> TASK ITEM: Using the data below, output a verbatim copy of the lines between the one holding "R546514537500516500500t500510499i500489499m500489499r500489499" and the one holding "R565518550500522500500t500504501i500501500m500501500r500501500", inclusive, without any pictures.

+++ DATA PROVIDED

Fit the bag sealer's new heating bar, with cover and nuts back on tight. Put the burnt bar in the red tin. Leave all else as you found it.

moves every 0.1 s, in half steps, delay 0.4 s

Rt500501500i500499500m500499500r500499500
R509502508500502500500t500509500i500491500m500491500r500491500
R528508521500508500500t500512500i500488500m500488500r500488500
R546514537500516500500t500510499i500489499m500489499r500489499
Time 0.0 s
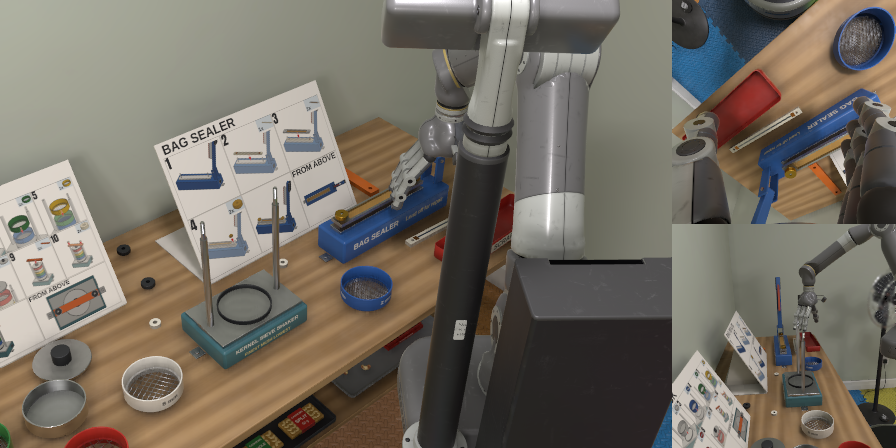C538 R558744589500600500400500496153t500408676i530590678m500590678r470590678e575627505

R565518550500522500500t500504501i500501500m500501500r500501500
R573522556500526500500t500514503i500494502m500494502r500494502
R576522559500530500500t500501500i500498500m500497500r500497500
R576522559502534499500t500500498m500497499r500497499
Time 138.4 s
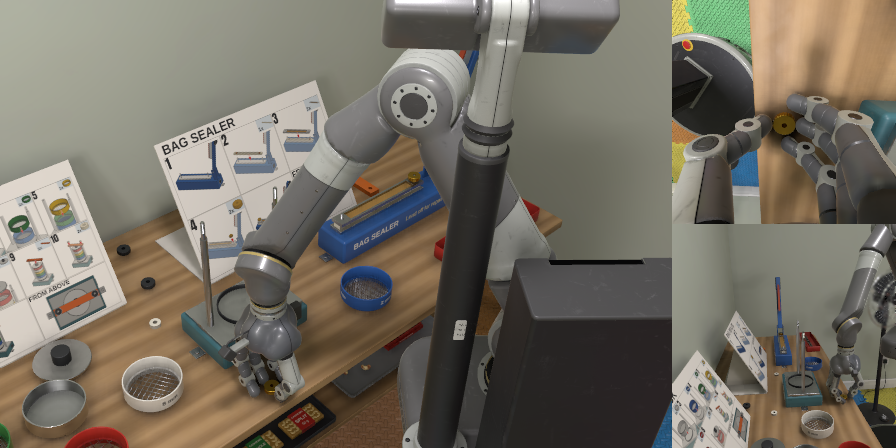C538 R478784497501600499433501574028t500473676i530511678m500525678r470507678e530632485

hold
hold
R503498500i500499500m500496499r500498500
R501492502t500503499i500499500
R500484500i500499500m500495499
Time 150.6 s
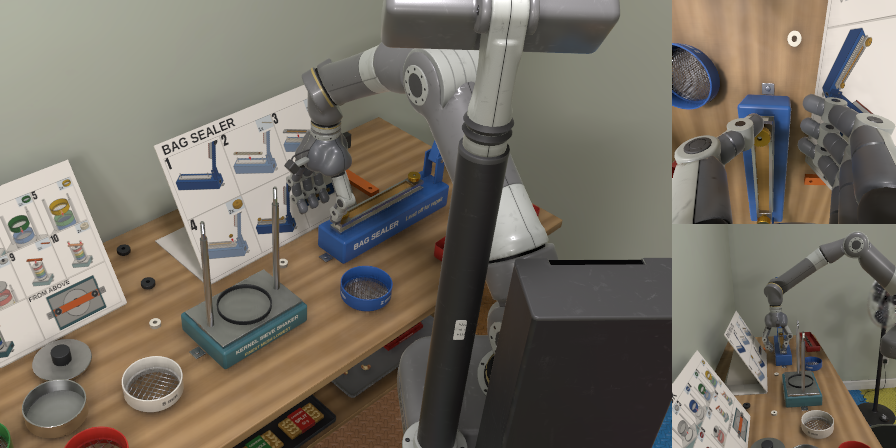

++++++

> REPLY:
R546514537500516500500t500510499i500489499m500489499r500489499
Time 0.0 s
C538 R558744589500600500400500496153t500408676i530590678m500590678r470590678e575627505

R565518550500522500500t500504501i500501500m500501500r500501500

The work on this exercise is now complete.